Shortly after arriving at the office today I got a bit of an unwelcomed scare. I felt something brush my little finger while using my mouse, and when I turned to see what it was I nearly jumped out of my pasta lovin' skin. It was a spider that was brown and black, and about the size of a small post it note. Once I peeled myself off the ceiling, I grabbed two of my business cards out of the holder on my desk and tried to coral it. All I succeeded in doing was to push it off the back of my desk, where it just sat there between my desk and the wall.
So I grabbed a tupperware container and my umbrella and captured the nasty little thing. I'm not the kind of guy who can just catch a big ass spider in his office and leave it at that. So after I poked holes in the top of the container to keep him living, I googled him based on his appearance: spider, brown and black, two inches (that's right I measured him!)
Turns out my office mate is a Wolf Spider of which there are many varieties. The one he most clearly matches seems to be the variety that lives in the American Midwest, which is a long way from Pennsylvania. The only thing I can think of that could have brought him to me would be the new printer that I just unpacked yesterday. He is far to big to have escaped my notice up until this point, and it seems to be too much of a coincidence that he showed up the day after the printer was opened.

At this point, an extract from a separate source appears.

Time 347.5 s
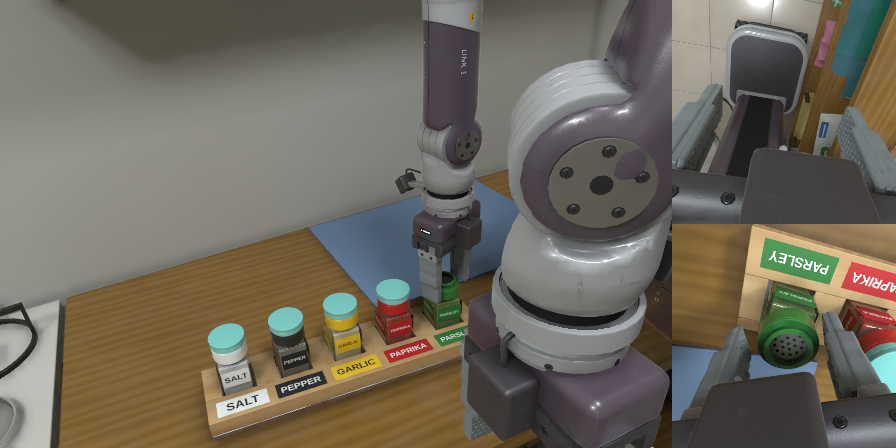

It's good that it was me that found him and not Inky, because she would have smashed him to death with the nearest hard object. Just ask the bug that met the business end of the remote control the other night while I was sleeping. She took matters into her own hands, because I was unable to live up the most important part of my husbandly duties: pest assassinations. Some people in my office ask how I can be so cavalier about having this disgusting, huge, hairy spider walk past my hand. The answer is simple: I've survived Australia. Twice. On our second trip to Sydney, Inky and I saw two spiders that were big enough to make the Olympic judo team. (as seen in the above picture) After you get passed that, a little wolf spider ain't nothing but meat on the bone.
So, when work is done I will take George out to the track that sits between my building and the gym and let him go, free to scare the shit out of someone else. I would have killed him, but he was nice enough to spin a web in the corner of my office that said "some dego" so I decided he should be set free.